How to make the following code work correctly

#include <stdio.h> #include <clocale> #include <ctype.h> int main(int argc, char** argv) { setlocale(LC_ALL, "Russian"); isupper('П'); return 0; } 

The problem is that in Release it falls, and in Debug it produces ASSERT: Expression: c> = -1 && c <= 255.

I have several solutions, but all do not fit in one degree or another:

  1. I cannot switch to UNICODE, because supported project with a large amount of such code.
  2. You can use the overloaded isupper function, which takes the second argument locale. I can not for the same reason - I do not want to rewrite calls everywhere.
  3. Surprisingly, the version works with isupper ((unsinged char) 'P').
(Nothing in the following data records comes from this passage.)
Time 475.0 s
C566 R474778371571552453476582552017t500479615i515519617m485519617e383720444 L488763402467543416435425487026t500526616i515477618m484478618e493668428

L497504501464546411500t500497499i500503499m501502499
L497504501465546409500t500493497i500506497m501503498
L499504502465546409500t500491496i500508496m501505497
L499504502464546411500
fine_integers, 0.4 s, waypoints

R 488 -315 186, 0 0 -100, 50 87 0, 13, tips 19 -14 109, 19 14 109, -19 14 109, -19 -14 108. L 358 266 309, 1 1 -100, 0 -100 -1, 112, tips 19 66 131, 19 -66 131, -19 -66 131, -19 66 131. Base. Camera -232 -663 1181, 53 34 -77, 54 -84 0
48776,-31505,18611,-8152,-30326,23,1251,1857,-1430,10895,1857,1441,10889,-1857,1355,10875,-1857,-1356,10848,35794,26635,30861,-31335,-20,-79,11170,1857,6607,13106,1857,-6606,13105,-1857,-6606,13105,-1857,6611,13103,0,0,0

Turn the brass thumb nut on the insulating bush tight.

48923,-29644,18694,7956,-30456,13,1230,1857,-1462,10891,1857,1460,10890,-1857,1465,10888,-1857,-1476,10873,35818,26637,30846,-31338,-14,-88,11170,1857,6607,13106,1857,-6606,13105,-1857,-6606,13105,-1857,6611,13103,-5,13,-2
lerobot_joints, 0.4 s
That is, after all, RTL understands setlocale and works with Russian letters. (This is confirmed by the fact that if you remove setlocale, it will compile, but the isupper will return incorrect results.) But ASSERT does not understand this and it works regardless of locale, which is understandable, but bad.
  4. The option similar to (3) to put the compilation key / J (Make char as unsigned char) does not fit is incompatible with libraries, for example MFC.
  5. Writing your own isupper_rus functions and exchanging them with definitions is a bad way to rewrite RTL.

Question: Is it possible to solve the problem without significant rewriting of the code proposed above? So is it possible to make isupper work exactly?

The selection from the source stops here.